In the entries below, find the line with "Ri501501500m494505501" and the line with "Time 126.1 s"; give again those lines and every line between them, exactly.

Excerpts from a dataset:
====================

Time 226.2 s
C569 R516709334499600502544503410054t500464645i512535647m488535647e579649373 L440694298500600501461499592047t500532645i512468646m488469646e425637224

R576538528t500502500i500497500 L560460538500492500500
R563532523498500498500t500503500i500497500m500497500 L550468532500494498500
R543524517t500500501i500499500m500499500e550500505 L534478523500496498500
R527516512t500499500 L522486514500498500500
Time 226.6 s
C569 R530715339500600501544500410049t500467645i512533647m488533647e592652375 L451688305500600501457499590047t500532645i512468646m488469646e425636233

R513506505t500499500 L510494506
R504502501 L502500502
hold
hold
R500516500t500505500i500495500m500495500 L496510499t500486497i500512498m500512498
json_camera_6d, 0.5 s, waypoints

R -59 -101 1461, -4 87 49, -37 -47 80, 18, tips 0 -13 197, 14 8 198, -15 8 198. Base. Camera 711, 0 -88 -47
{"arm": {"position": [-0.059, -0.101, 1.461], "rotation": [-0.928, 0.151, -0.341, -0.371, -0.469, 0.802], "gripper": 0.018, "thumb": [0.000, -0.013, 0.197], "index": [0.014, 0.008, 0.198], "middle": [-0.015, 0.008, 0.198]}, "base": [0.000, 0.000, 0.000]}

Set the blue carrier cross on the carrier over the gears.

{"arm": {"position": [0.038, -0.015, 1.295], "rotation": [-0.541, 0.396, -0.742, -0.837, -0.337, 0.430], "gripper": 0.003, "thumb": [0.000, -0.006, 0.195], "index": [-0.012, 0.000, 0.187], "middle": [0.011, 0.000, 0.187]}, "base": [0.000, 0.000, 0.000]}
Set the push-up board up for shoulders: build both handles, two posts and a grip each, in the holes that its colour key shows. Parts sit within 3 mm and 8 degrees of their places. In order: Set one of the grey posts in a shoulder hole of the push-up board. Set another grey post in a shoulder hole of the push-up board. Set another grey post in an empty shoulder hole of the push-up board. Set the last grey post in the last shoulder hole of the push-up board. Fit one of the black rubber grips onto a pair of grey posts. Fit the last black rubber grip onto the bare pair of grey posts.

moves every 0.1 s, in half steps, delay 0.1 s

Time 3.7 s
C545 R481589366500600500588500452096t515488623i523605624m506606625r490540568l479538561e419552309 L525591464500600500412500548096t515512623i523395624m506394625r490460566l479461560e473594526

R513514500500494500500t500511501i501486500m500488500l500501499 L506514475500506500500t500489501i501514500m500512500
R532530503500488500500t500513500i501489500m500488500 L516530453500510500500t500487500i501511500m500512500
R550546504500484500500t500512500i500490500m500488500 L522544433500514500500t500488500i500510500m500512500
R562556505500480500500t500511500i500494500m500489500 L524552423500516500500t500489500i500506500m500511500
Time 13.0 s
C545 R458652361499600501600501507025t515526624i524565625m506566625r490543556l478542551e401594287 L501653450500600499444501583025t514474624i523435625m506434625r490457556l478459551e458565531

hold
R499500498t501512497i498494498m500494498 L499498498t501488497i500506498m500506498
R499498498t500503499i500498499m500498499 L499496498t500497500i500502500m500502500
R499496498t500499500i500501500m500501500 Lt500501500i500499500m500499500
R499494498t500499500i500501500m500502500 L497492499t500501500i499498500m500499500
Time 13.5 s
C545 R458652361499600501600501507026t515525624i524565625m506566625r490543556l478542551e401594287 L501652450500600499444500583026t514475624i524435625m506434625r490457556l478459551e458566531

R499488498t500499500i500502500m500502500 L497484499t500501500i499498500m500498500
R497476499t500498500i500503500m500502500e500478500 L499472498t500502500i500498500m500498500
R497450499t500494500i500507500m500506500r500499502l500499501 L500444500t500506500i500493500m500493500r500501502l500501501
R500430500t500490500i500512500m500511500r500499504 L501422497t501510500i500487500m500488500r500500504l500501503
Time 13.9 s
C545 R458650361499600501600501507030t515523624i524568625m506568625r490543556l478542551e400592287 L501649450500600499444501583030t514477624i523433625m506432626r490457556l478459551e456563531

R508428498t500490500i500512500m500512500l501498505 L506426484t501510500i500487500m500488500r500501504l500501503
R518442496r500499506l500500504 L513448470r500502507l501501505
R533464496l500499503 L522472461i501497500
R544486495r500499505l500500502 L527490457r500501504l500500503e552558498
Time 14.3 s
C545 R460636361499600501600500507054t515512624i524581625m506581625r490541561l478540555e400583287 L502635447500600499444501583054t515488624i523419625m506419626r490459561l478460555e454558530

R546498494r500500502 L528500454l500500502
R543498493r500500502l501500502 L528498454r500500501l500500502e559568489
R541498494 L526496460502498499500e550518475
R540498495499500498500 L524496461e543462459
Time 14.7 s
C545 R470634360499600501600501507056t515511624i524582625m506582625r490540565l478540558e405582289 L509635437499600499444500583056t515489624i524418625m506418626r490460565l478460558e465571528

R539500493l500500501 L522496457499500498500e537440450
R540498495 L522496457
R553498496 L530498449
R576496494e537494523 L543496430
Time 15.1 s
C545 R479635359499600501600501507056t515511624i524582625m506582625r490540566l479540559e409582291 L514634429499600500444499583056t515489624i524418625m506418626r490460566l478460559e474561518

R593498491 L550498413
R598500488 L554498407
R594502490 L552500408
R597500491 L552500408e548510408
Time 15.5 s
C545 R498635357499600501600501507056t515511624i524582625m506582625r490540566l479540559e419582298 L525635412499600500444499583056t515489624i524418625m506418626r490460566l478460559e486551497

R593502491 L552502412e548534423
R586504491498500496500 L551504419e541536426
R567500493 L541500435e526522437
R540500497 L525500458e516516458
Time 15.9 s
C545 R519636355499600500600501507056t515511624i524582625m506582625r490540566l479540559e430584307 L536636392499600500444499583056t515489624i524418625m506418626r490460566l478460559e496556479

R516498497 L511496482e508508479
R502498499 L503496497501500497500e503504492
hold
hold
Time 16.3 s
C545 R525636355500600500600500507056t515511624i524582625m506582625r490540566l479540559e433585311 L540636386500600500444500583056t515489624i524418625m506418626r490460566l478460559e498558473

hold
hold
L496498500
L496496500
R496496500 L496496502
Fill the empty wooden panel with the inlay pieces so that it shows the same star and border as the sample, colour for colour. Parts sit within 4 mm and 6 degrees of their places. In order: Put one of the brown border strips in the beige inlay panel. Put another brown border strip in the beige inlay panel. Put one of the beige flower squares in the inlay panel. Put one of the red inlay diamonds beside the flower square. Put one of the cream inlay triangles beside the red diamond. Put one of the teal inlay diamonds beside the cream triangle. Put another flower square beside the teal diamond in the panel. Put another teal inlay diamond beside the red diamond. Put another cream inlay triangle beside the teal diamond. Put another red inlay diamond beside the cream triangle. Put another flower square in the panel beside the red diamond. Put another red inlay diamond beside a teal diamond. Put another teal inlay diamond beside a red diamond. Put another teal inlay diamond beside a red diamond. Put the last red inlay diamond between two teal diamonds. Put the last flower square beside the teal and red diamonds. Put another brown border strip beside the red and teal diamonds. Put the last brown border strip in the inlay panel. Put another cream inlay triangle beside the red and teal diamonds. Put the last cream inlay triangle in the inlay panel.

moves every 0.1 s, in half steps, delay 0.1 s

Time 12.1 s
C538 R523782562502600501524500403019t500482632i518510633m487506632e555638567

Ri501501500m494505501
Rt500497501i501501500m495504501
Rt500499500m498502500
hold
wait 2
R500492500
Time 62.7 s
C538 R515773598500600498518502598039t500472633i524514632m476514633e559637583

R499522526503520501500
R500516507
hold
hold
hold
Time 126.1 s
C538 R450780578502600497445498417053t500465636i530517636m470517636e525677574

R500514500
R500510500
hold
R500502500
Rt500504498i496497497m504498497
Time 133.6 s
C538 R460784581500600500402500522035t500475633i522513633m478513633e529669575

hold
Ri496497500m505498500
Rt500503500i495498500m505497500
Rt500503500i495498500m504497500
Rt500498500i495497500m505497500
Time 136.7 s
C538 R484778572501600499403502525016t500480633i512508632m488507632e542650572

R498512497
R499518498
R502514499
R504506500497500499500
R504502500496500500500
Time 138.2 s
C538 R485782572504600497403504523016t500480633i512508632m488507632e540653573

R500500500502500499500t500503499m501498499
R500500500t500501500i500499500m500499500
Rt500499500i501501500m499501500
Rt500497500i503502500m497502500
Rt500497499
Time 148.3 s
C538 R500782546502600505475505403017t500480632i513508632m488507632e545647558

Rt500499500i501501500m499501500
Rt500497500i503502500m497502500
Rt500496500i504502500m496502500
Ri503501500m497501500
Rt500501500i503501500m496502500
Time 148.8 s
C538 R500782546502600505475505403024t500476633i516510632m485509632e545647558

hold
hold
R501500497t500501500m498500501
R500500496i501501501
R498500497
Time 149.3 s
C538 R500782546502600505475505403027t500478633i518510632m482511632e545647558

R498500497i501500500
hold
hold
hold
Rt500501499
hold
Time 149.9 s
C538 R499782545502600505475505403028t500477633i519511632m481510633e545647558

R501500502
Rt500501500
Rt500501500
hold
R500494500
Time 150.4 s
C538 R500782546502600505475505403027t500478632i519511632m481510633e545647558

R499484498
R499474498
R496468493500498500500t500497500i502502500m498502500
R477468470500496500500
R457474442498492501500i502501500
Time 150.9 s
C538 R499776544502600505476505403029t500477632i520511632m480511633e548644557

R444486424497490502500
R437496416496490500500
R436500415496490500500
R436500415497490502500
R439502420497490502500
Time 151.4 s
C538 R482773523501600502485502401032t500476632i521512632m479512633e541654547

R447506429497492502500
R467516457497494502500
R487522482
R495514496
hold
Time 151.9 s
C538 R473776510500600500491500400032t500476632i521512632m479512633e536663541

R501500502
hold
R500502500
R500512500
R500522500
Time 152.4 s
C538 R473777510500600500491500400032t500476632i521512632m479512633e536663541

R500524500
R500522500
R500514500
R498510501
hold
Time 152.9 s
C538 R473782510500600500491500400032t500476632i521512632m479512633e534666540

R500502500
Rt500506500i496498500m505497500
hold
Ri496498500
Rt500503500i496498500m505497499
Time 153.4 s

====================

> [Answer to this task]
Ri501501500m494505501
Rt500497501i501501500m495504501
Rt500499500m498502500
hold
wait 2
R500492500
Time 62.7 s
C538 R515773598500600498518502598039t500472633i524514632m476514633e559637583

R499522526503520501500
R500516507
hold
hold
hold
Time 126.1 s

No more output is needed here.